We’ve all been there, something goes wrong in our application and we start the tedious task of ‘grep'ing through thousands of lines of logs to find out what’s going on. Once you have a couple of servers or containers this becomes an almost impossible task and the classic SSH and tail won’t serve you well anymore. In this talk Philipp Krenn, developer at Elastic, talked about some logging patterns using the Elastic Stack.
Centralized PHP Logging Patterns
Elastic stack?
So what is this Elastic Stack you might ask? The Elastic Stack mainly consists of four services. Obviously got Elastic Search, which will serve as a database for all of our logs. Kibana will handle the presentation layer, here we can make a neat representation of our logs and create some more user-friendly interfaces. Beats will forward our logs and serve them to our database. Finally, logstash is used to parse and enrich the data we want to send to our Elastic Search.
Logging Patterns
Krenn proposed five ways to centralize your logs in your Elastic Stack, companies should pick the ones that fit their needs best. I'll go over them briefly but make sure to check out code examples on his github.
- Parsing: Utilizing the grok debugger in Kibana, you can parse the relevant pieces of information out of your logfile to something readable and filterable by using regular expressions. Over time you’ll have a good sample size of reusable expressions to quickly get the data you need over multiple projects. Alternatively, elastic also offers the data visualizer which can detect possible fields and make your job easier.
Disadvantages: Regex is tedious.

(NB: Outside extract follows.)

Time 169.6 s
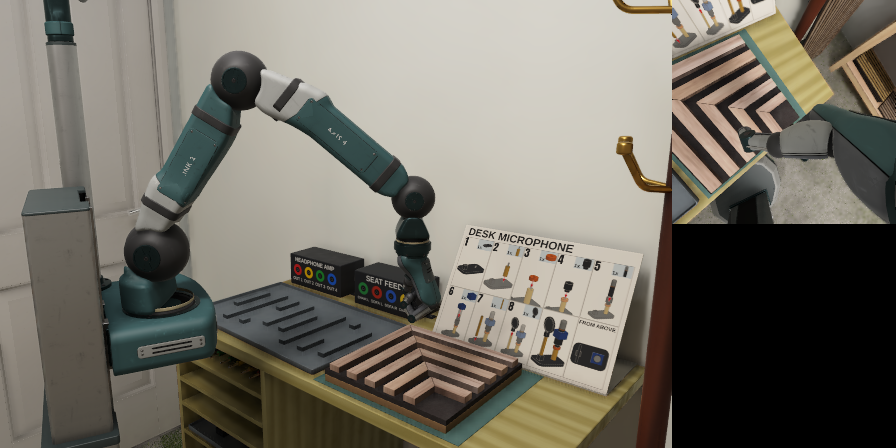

What about multiline logs? Wat about different log formats? - Send: Of course you can also use an appender, like GelfHandler or ElasticSearchHandler, to send your events directly to elastic without first persisting them to a log file.
Disadvantages: This is very tightly coupled. You wont have any logs during outages. - Structured: You could write your events in a structured format like JSON and centralize them afterwards, you won’t even need logstash to parse the files for you. The elastic community offers the Elastic Common Schema to help you normalize your JSON files. The ECS specifies a common set of fields when storing event data in Elasticsearch.
Disadvantages: Again, this is very tightly coupled. Serialization is very slow and will cause you some overhead. - Containerize: Enter Docker containers. Everybody is using Docker containers these days, right? Of course you can log everything in your Docker logs and send this to Elastic. You can easily enrich your logs by adding metadata from Docker itself. This is probably the way to go for most companies. Through the Docker socket you can gather all log files from running containers and process them.
Disadvantages: A little bit more complex to set up and get right. - Orchestrate: Kubernetes is the next step up from running non-orchestrated Docker containers. Setting up a daemonset of Fluentd containers allows it to gather all logs from all nodes automatically. Kubernetes makes sure when scaling the number of nodes in the cluster all logging remains consistent. Because of easy scalability Kubernetes is the ideal choice to host your ELK Stack because it can easily adapt to the variable amount of logs you want to process.
Disadvantages: Expert level setup
Conclusion
You don't have to go all out and turn your whole infrastructure on it's head just to have a nice logging pattern. Pick the structure that works best for your organisation and work towards better solutions when it's fit to do so. This talk just gave you some nice examples and hopefully some inspiration to have a professional logging infrastructure in your company.